Vevo is planning to use the money to expand its international presence and invest in creating original music-related content to augment its growing library of official music videos from Sony and Universal, but not those from Warner Music Group, which operates competing YouTube music channels.
Terms of the deal, as well as the timing of the agreement, were not disclosed. Vevo did not immediately respond to a request for comment.
Vevo's contract with YouTube ended in April and has been operating under a temporary extension while the negotiations took place. At issue was the ad revenue split that YouTube would be able to claim for Vevo's videos. In May, VEVO accounted for 50.2 million unique viewers on YouTube, making it the top channel partner on YouTube, according to comScore's monthly Media Metrix report. With so many viewers, YouTube could ill afford to lose Vevo.
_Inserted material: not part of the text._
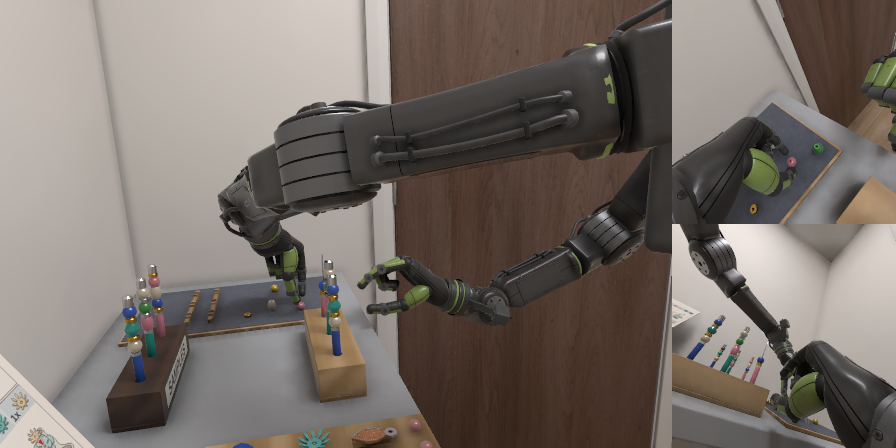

On the other hand, the vast majority of Vevo's video views come from YouTube users.
The multi-year renewal ends the uncertainty around VVevo's symbiotic relationship with YouTube, bringing a level of stability to VEVO's business model.
Vevo has been busy trying to raise capital for its ambition to grow into a global media brand centered around music, retaining Allen & Co. earlier this year to facilitate negotiations and financing. Among the companies approached back in February is Guggenheim Partners, which owns Billboard's parent company, Prometheus Global Media.